Кали-Мила на плакате поворачивает голову, откликаясь на зов, и вороны реют над её головой, как чудовищная аура разорения и погибели.
Би-бип
— Все беды от шлюх, — говорит таксист, — они везде: в правительстве, в магазинах, на рынке. Зайдёшь в кафе — одни шлюхи, сидят, как у себя дома.
Таксист заглядывает в зеркало заднего вида, пытаясь поймать взгляд пассажира. Тот смотрит в окно. Не из разговорчивых. За окном — ул. Дизенгоф. Шлюхи застыли в витринах, как лотовы жёны.
— И что? — внезапно спрашивает пассажир, будто очнувшись от сна.
— Что-что. А то. — таксист резко выворачивает руль и притормаживает на светофоре. — То самое. Противно — вот что.
— Почему? — спрашивает пассажир, глядя в окно. На ул. Фришман пробка. Грузовик перегородил движение.
— Да потому что. — таксист морщит лоб, пытаясь найти нужные слова. — Вот ты, душа моя, чем промышляешь?
Можешь не отвечать, сам скажу: хайтек-шмайтек. Вас легко распознать: очки у всех одинаковые. По очкам вижу: хайтек. Виртуальные шлюхи. Блудницы дистанционного управления. Секс по интернету. Что, не так?
Пассажир поднимает бровь и с лёгким удивлением заглядывает в зеркальце заднего вида. Водитель яростно давит на клаксон, и на какой-то бесконечно короткий миг пассажиру представляется, что этот протяжный горестный вопль исторгается не из автомобильного чрева, а из живой человечьей груди.
Яэль
Какая наглость! — кричит она в трубку. — Какая возмутительная наглость!
Крепитесь, яйцеголовые, сейчас всем достанется! — шепчет Сэми, начальник отдела, и точно — Яэль с такой силой швыряет трубку на рычаг, что присутствующие вздрагивают. Телефонный аппарат отзывается жалобным дребезжащим звоном — будто струна лопнула.
Опять спишем на «непредвиденные расходы»? — спрашивает Елена. — Пора вычитать стоимость этих аппаратов из твоей зарплаты, подружка!

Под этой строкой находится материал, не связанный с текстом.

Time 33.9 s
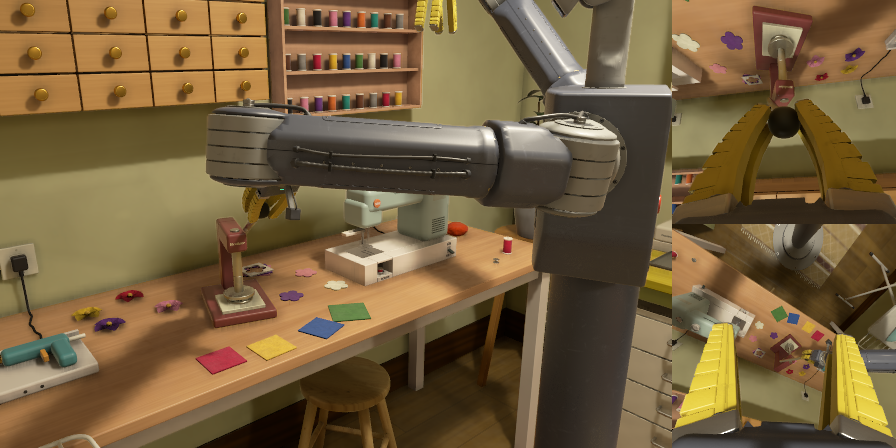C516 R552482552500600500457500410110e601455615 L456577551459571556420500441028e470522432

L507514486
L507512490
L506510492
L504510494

Заткнись, сука, — отвечает Яэль. Нет, она не говорит этого. Не может себе позволить. Не сегодня. Она отвечает: босс заплатит! И — улыбается, будто сказала что-то смешное. И все они улыбаются в ответ: и Сэми, и Елена, и толстый Роберт, агент по продажам, и Мири, секретарша. И Шалом, дипломированный экономист. Все как один — зубы скалят, будто это в самом деле смешно.
Но — какова наглость! Возмутительная, потрясающая наглость!
А в чём, собственно, дело? — осторожно спрашивает Сэми. — Что он тебе сказал?
Яэль открывает рот, чтобы ответить, и — закрывает его.
Она не помнит, что он сказал.
А кто это был? — спрашивает Елена.
Яэль напряжённо думает. Она не знает, кто это был. Боже мой, она не помнит, с кем разговаривала — только что, десять секунд назад! Она не помнит даже, кто был на линии — мужчина или женщина. Яэль хватается за голову и выскакивает из офиса. В коридоре — людно, у автомата по продаже кофе — привычная сутолока. Она занимает очередь и стоит, глядя неподвижными рыбьими глазами в спину знакомого менеджера со второго этажа. Он оборачивается и заговаривает с нею. Жалуется на производственные условия и (кажется) шутит. Она кивает. Какая наглость! Какая непростительная наглость! С кем же она разговаривала? Зачем стала в очередь? Ей не хочется кофе.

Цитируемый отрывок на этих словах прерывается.